Pune-based Sterlite Technologies, a fully integrated optic fibre producer, has been making the most of the current focus on broadband. The Department of Telecommunications has set a target of achieving 20 million broadband connections by 2010. Accordingly, telecom players such as Bharat Sanchar Nigam Limited (BSNL), Bharti Airtel and Tata Teleservices have stepped up their network rollout, spurring extensive growth in the sector as well as demand for optic fibre.
Worldwide too, the demand for optic fibre has surged. According to the Cooperatives Research Unit, UK, the global demand for optic fibre in 2007 was 127.4 million km, up by about 25 per cent compared with the 2006 figure. This was the highest annual demand ever for the optic fibre industry. The highest demand came from China at approximately 36 million km, closely followed by the US and Japan. These three countries accounted for about 69 per cent of the global demand in 2007.
US-based KMI Research estimates a compounded annual growth rate of 9 per cent in the worldwide demand for optic fibre cables from 2006 to 2012, driven by fibre-to-the-premises deployments.
In order to meet this demand, Sterlite has realigned its product portfolio and sales efforts to focus on a judicious mix of products, sustained growth markets, and potential markets.
Background
Incorporated in 1988, Sterlite manufactures optic fibre, optic fibre cables, and copper cables for long haul, metro access, and premises networks. It caters to industries such as telecom, power, oil and gas, defence, railways and aviation. Sterlite’s clients include BSNL, Mahanagar Telephone Nigam Limited, Reliance Communications, Tata Communications, and Bharti Airtel.

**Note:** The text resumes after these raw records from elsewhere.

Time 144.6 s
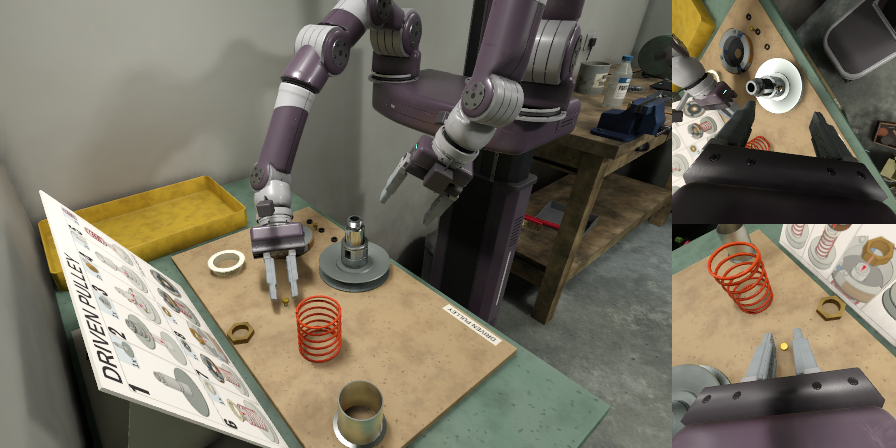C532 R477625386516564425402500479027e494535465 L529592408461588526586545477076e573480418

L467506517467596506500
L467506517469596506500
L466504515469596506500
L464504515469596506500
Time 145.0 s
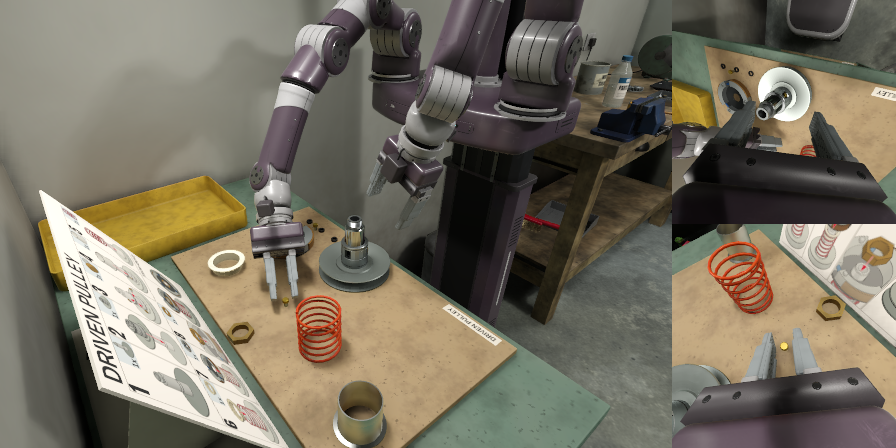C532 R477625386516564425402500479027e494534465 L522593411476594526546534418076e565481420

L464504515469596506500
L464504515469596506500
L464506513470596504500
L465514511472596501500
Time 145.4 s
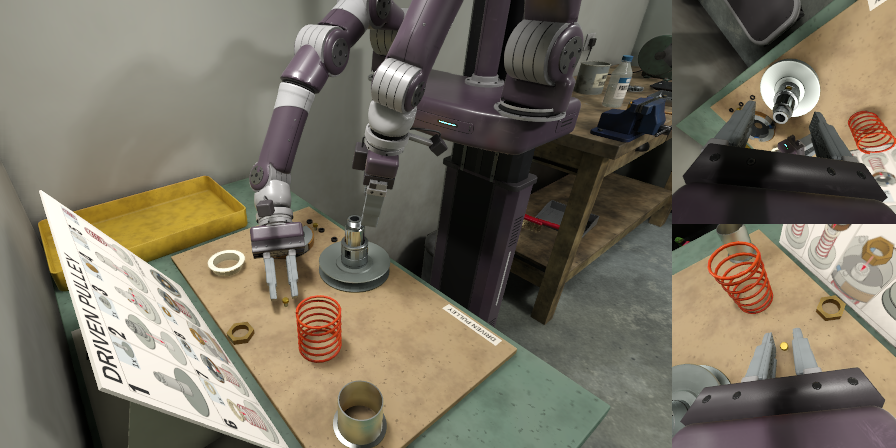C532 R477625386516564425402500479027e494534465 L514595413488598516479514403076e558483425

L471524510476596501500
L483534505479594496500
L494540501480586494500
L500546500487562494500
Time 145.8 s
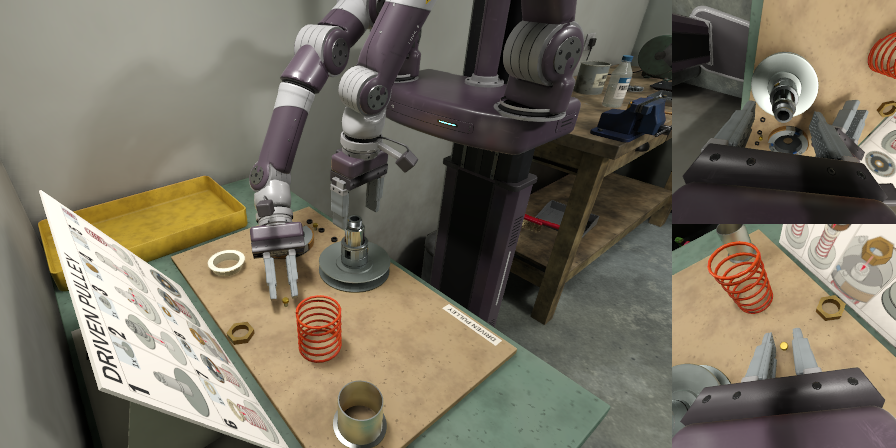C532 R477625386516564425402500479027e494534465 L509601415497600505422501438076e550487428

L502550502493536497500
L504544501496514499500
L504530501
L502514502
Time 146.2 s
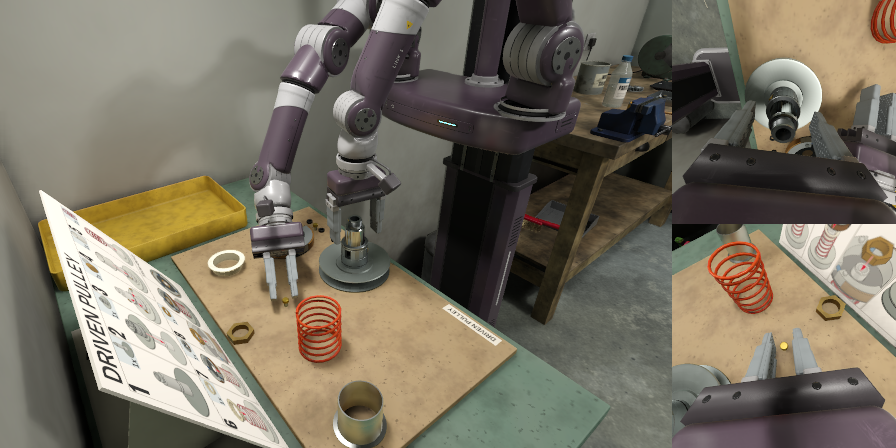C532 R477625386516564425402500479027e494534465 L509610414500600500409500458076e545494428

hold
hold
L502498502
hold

Lately, the company has diversified its product portfolio and has begun manufacturing and supplying power transmission conductors. It has also started manufacturing ADSL2+ modems at its manufacturing facility in Aurangabad. In 2007, Sterlite had a market share of about 46 per cent in the Indian optic fibre space, close to 37 per cent in the optic fibre cable market, about 30 per cent in copper telecom cables, and about 23 per cent in power transmission conductors.
Recent initiatives
The past one year has been busy for the company. It won several key contracts, introduced new products and expanded its client base.

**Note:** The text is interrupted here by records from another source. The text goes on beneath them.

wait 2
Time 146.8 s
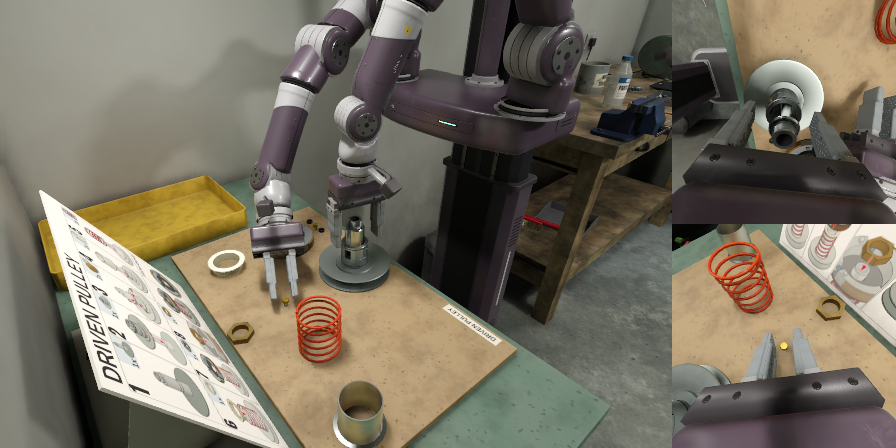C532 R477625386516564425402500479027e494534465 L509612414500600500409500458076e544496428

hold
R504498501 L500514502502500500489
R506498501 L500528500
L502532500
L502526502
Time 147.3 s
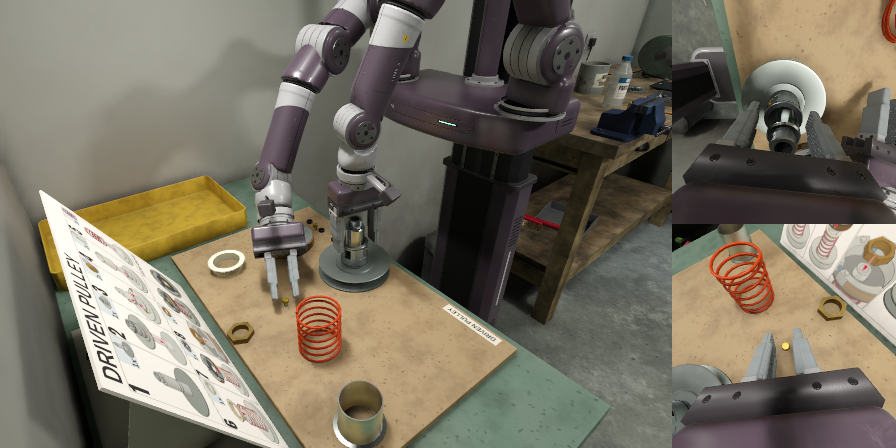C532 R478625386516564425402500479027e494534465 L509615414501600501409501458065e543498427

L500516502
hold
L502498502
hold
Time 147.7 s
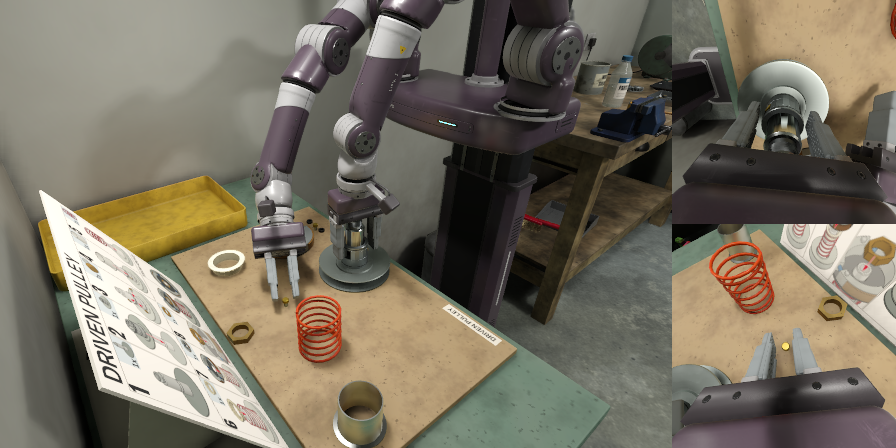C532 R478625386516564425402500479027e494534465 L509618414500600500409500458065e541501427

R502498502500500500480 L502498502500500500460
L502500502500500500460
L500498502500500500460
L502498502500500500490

In January 2008, Sterlite won a contract from Rajasthan Rajya Vidyut Prasaran Nigam for the manufacture and supply of over 5,600 km of aluminium conductor steel reinforced Moose power transmission conductors to be installed in a 530 km route-length of 400 kV single circuit, and a 180 km route-length of double circuit transmission lines in Rajasthan. The contract is valued at approximately Rs 1.4 billion.
In November 2007, Sterlite received a contract from BSNL for the manufacture and supply of 20 to 2,000 pairs of copper telecom cables, which are to be used to enhance BSNL’s pan-Indian network to provide basic telephony and broadband services. Valued at Rs 1.43 billion, the contract gave Sterlite over 23 per cent share of the copper telecom cable market in India in 2007-08.
BSNL also opted for Sterlite’s high fibre count ribbon fibre optic cables for its nationwide optical fibre access network through a Rs 380 million contract awarded in August 2007.
The company introduced several new products in the Indian market in 2007-08 ?? its Micro Duct fibre optic cable, which is a range of low-diameter optic fibre cables designed for blowing in micro ducts for FTTx networks; a portfolio of AL-59 alloy power transmission conductors; a range of single mode optic fibres; and the Bend Lite range of optic fibres.
Key financials
Listed on the National Stock Exchange and the Kolkata and Mumbai stock exchanges, Sterlite has posted strong financial results for the financial year 2008. The company’s net revenues touched Rs 16.86 billion in 2007-08 ?? a 41 per cent increase over the previous fiscal year’s revenue of Rs 11.98 billion.
Sterlite registered a net profit of Rs 1.01 billion for the period under consideration, a 98 per cent increase over profits of Rs 510 million registered in 2007. The earning per share (diluted) was Rs 15.46 as compared to Rs 7.83 in 2007.
The sale of telecom products and solutions increased by 54 per cent over 2007 to Rs 6.35 billion, with an improved EBITDA margin of 14 per cent as compared to 13 per cent in 2007.
Future outlook
Keeping in mind the global demand indications, the company plans to double its manufacturing capacity from the current 6 million km per annum. Accordingly, a capital expenditure of Rs 1.4 billion has been earmarked for this capacity expansion and a brownfield expansion project is under way at the company’s existing facility at Aurangabad where commercial production is expected to start by June 2009.
Sterlite also plans to continue to focus on projects related to clearing up bottlenecks in currently installed capacities and improving operational efficiency and productivity. At the same time, the company plans to continue reviewing its capacity vis-a-vis the global demand for fibre over the next two quarters.